Now for the true answer.

A little factoid first though: the ISO 8601 output in Ruby is similar to the "Combined date and time" output from ISO 8601's Wikipedia page .

You've got a string and so you'll need to convert it into a Time object which you can do with to_time . Then it's simply a matter of calling iso8601 on that object to get the ISO 8601 version:

"2010-10-25 23:48:46 UTC".to_time.iso8601

The to_time method is courtesy of Rails, whilst the iso8601 is courtesy of Ruby's standard library.

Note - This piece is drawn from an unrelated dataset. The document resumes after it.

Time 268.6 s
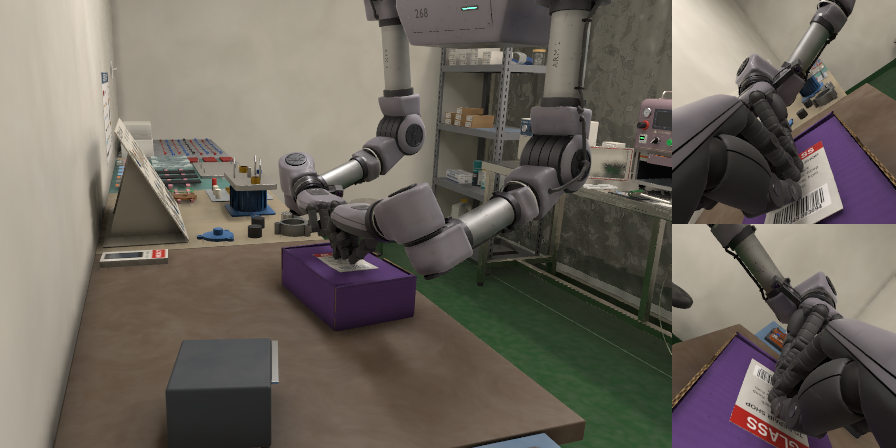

Damn! you saw through my plot to trick you folks. =P Thanks for the great answer, i wonder why they do not just write that in the documentation! – meow Oct 30, 2010 at 18:30 @Mark Thomas: yes it was supposed to be humour. He gave an input and an output time that wouldn't match, ever. Tricksie little hobbit! – Ryan Bigg Oct 30, 2010 at 20:01 This works, but although his question asked how to do it in ruby, it didn't assume it was in the rails environment. – courtsimas Feb 2, 2015 at 21:16 Related, thanks for pointing me at 'to_time' ~ Time.now.iso8601 formats like "2010-10-25T23:48:46Z", if you want to use '+00:00' instead of 'Z' (which I had to for a legacy system) Time.now.to_time.iso8601 appears to do this. – lucygenik Aug 19, 2015 at 21:40

After much experimenting, I find the Time library's parser to be better than DateTime, although the reasons escape me at the moment. With that caveat, I always use Time rather than DateTime for this kind of stuff, and the ruby documentation is also difficult to grok as to why this is so,

require 'time'
puts Time.parse("2010-10-25 23:48:46 UTC").iso8601
"2010-10-25T23:48:46Z"
                good pure ruby solution. Just want to add, if original time is not UTC, you may want this: Time.parse("...").utc.iso8601, otherwize you'll get the time suffixed with +03:00 or some other value depending on the timezone original time string is given with. I mean instead of Z.
– akostadinov
                Jun 22, 2016 at 10:20

Note: you have to convert (parse) a time string into a time object before you can apply the to_time method.

ruby-1.9.2-p180 :016 > "2010-10-25 23:48:46 UTC".to_time.iso8601
NoMethodError: undefined method `to_time' for "2010-10-25 23:48:46 UTC":String
    from (irb):16

Correct procedure:

irb> ut = DateTime.parse("2010-10-25 23:48:46 UTC")
irb> ut.iso8601
 => "2010-10-25T23:48:46+00:00" 

Adding an answer to this super old question because if you're using Rails, there is no need to convert/parse it in the way the other answers here are telling you to do:

  • If it's already a timestamp (e.g., a created_at or updated_at attribute), you can directly call the iso8601 method on that timestamp (e.g., object.created_at.iso8601).
  • The iso8601 method also accepts a numeric argument to display fractional digits; you would use this if you want 2020-04-06T19:16:55.604Z instead of 2020-04-06T19:16:55Z.